Examine the center and spread of the distribution. Assess how the sample size may affect the appearance of the boxplot.
Hold the pointer over the boxplot to display a tooltip that shows these statistics. For example, this boxplot of resting heart rates shows that the median heart rate is 71. Most subjects have a resting heart rate that is between 64 and 80, but some subjects have heart rates that are as low as 48 and as high as 100.
Investigate any surprising or undesirable characteristics on the boxplot. For example, a boxplot may show that the median length of wood boards is much lower than the target length of 8 feet.
Because the quartiles of the boxplot are calculated values, they may not be actual observations in your data set. For more information on how to interpret the quartiles, go to What are quartiles?. For specific information on how the quartiles are calculated, go to Methods and formulas for Graphical Summary.
The sample size can affect the appearance of the graph.
A boxplot works best when the sample size is at least 20. If the sample size is too small, the quartiles and outliers shown by the boxplot may not be meaningful. If the sample size is less than 20, consider using an Individual value plot instead.
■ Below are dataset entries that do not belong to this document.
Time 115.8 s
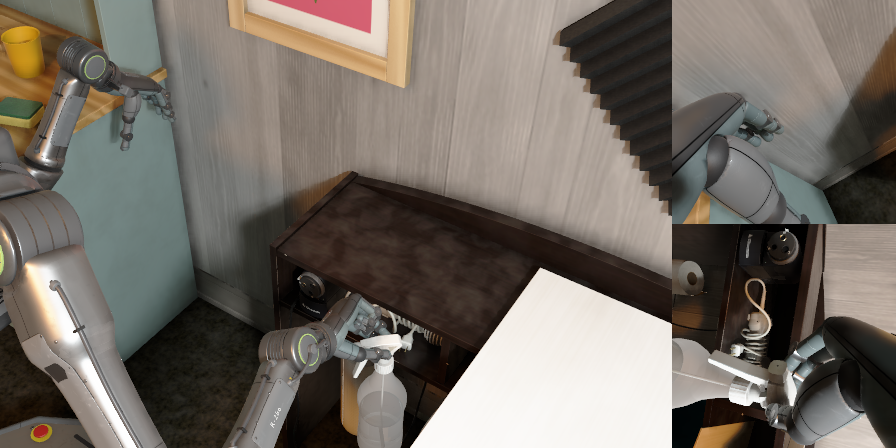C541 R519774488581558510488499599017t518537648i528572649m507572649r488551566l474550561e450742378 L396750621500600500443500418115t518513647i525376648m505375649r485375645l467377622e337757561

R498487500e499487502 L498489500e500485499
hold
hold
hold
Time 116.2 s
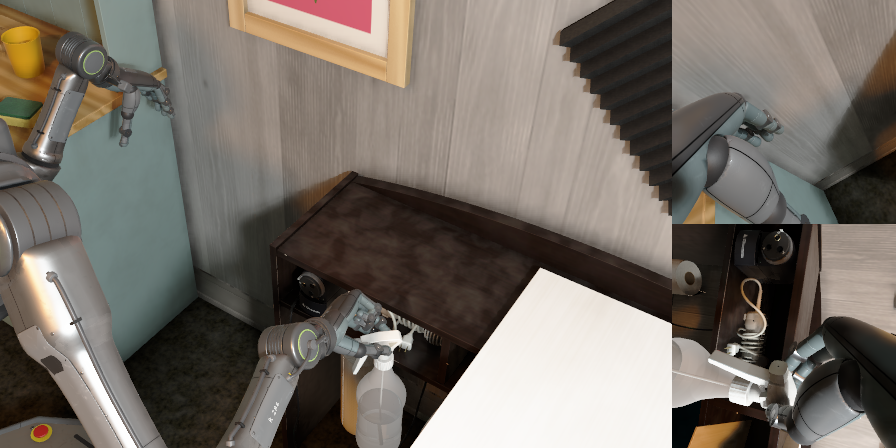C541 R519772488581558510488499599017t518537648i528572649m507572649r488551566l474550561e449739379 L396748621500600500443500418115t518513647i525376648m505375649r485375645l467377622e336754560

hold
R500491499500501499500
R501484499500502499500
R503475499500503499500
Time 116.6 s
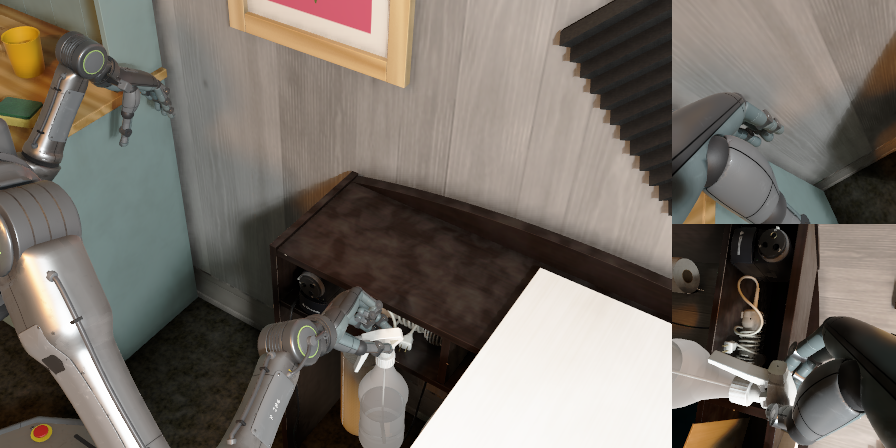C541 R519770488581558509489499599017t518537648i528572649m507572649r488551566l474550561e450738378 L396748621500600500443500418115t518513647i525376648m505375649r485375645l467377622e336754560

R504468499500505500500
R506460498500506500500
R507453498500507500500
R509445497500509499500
Skewed data indicate that data may be nonnormal. Outliers may indicate other conditions in your data.
When data are skewed, the majority of the data are located on the high or low side of the graph. Skewness indicates that the data may not be normally distributed.
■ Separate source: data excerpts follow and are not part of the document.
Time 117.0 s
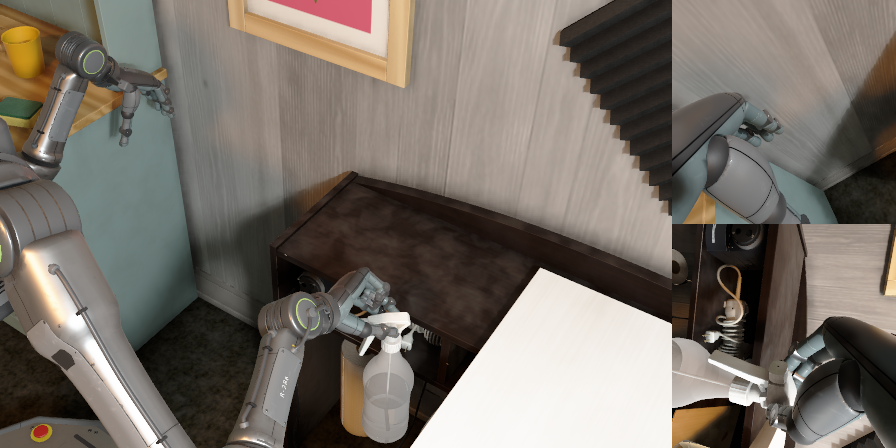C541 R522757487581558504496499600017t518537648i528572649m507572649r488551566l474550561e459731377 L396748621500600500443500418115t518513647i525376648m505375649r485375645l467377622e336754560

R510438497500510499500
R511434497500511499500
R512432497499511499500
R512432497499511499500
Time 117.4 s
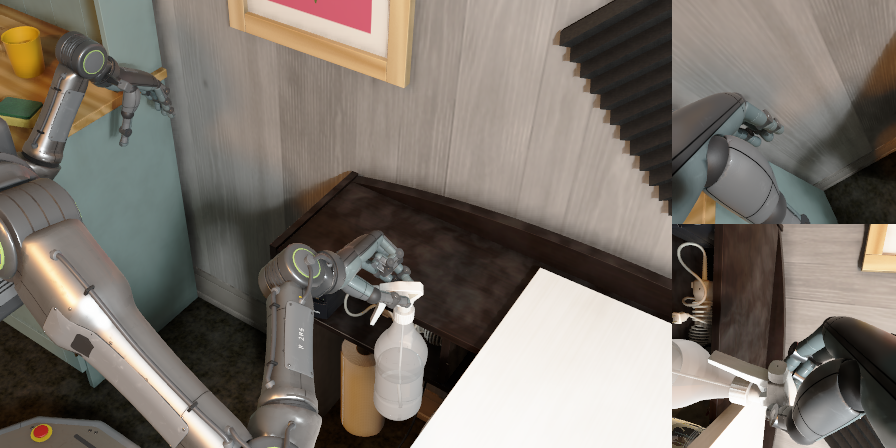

These boxplots illustrate skewed data. The boxplot with right-skewed data shows wait times. Most of the wait times are relatively short, and only a few wait times are long. The boxplot with left-skewed data shows failure time data. A few items fail immediately and many more items fail later.
If you know that your data are not naturally skewed, investigate possible causes. If you want to analyze severely skewed data, read the data considerations topic for the analysis to make sure that you can use data that are not normal.
Outliers, which are data values that are far away from other data values, can strongly affect your results. Often, outliers are easiest to identify on a boxplot.
Hold the pointer over the outlier to identify the data point.
Try to identify the cause of any outliers. Correct any data entry or measurement errors. Consider removing data values that are associated with abnormal, one-time events (special causes). Then, repeat the analysis.
If your boxplot has groups, assess and compare the center and spread of groups.
Look for differences between the centers of the groups.
Look for differences between the spreads of the groups.